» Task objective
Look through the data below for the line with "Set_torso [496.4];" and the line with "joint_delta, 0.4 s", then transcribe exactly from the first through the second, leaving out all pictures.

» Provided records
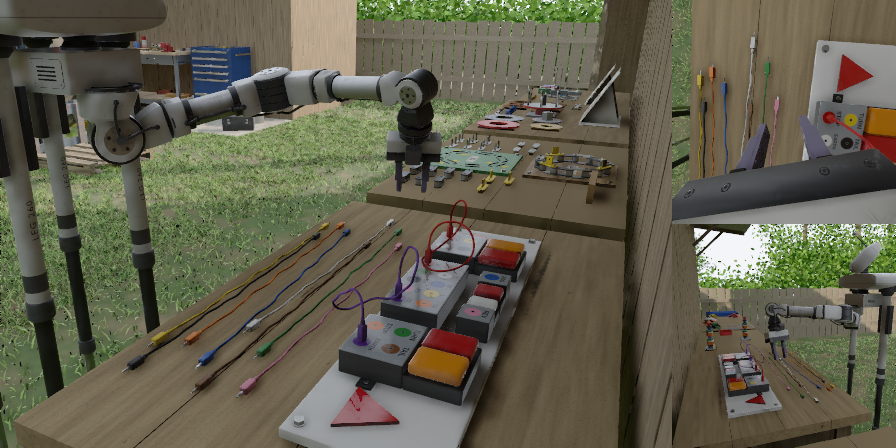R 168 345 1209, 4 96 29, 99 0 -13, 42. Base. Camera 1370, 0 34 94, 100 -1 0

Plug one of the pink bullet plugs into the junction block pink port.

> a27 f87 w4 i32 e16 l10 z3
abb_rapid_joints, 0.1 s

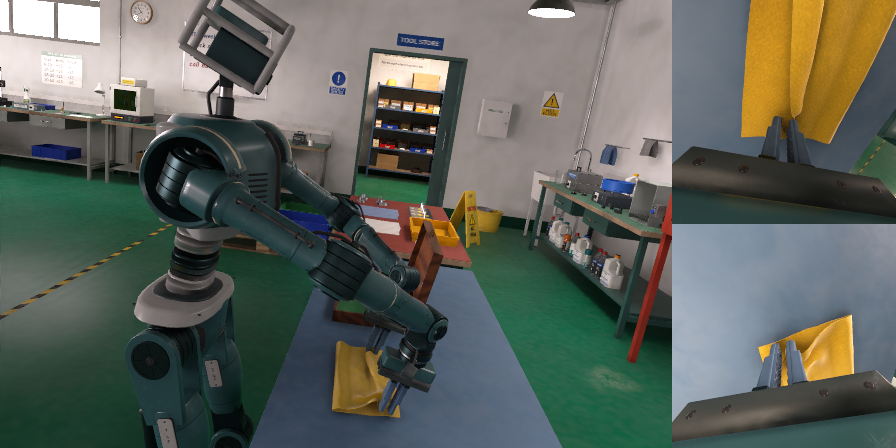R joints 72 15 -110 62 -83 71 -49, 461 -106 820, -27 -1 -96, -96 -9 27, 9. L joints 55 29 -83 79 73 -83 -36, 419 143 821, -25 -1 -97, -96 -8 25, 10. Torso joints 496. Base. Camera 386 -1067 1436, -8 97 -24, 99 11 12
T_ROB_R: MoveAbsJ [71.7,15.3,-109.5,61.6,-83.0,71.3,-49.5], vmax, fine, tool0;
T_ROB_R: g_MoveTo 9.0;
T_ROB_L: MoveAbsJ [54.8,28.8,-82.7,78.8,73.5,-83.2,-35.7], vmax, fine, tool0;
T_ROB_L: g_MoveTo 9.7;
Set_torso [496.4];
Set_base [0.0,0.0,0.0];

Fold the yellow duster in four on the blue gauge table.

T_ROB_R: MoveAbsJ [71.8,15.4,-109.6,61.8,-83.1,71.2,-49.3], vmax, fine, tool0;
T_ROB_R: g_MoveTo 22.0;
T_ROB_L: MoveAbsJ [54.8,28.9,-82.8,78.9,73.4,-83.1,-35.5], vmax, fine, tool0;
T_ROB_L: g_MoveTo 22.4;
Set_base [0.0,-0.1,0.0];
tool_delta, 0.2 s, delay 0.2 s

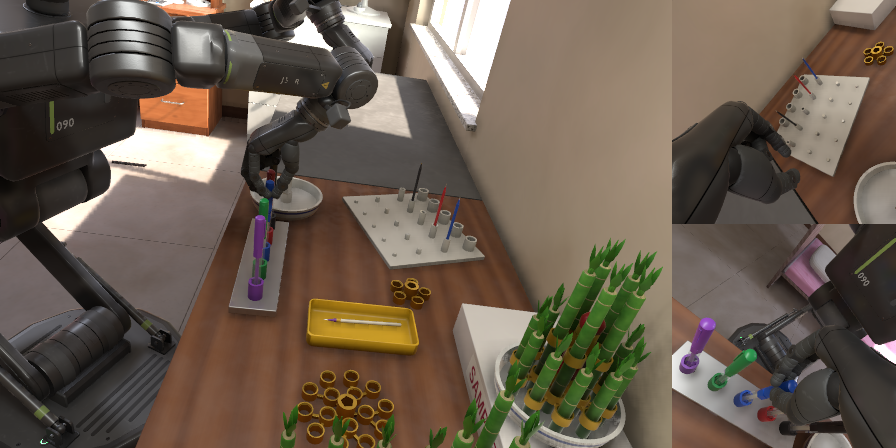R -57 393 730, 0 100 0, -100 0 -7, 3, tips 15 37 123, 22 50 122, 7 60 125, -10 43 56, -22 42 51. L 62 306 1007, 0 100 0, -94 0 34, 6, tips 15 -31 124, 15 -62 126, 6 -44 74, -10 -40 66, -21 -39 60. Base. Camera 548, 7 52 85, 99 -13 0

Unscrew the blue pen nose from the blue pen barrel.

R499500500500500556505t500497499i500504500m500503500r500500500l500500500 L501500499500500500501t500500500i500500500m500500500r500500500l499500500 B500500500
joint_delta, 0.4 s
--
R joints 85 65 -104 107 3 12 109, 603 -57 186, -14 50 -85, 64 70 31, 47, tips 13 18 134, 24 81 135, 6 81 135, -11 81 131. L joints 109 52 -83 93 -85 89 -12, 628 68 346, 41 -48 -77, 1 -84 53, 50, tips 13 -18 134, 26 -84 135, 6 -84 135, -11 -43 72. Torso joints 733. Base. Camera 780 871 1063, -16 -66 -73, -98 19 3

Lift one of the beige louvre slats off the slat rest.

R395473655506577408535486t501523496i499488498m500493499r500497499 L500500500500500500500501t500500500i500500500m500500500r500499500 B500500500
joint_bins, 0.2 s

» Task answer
Set_torso [496.4];
Set_base [0.0,0.0,0.0];

Fold the yellow duster in four on the blue gauge table.

T_ROB_R: MoveAbsJ [71.8,15.4,-109.6,61.8,-83.1,71.2,-49.3], vmax, fine, tool0;
T_ROB_R: g_MoveTo 22.0;
T_ROB_L: MoveAbsJ [54.8,28.9,-82.8,78.9,73.4,-83.1,-35.5], vmax, fine, tool0;
T_ROB_L: g_MoveTo 22.4;
Set_base [0.0,-0.1,0.0];
tool_delta, 0.2 s, delay 0.2 s

R -57 393 730, 0 100 0, -100 0 -7, 3, tips 15 37 123, 22 50 122, 7 60 125, -10 43 56, -22 42 51. L 62 306 1007, 0 100 0, -94 0 34, 6, tips 15 -31 124, 15 -62 126, 6 -44 74, -10 -40 66, -21 -39 60. Base. Camera 548, 7 52 85, 99 -13 0

Unscrew the blue pen nose from the blue pen barrel.

R499500500500500556505t500497499i500504500m500503500r500500500l500500500 L501500499500500500501t500500500i500500500m500500500r500500500l499500500 B500500500
joint_delta, 0.4 s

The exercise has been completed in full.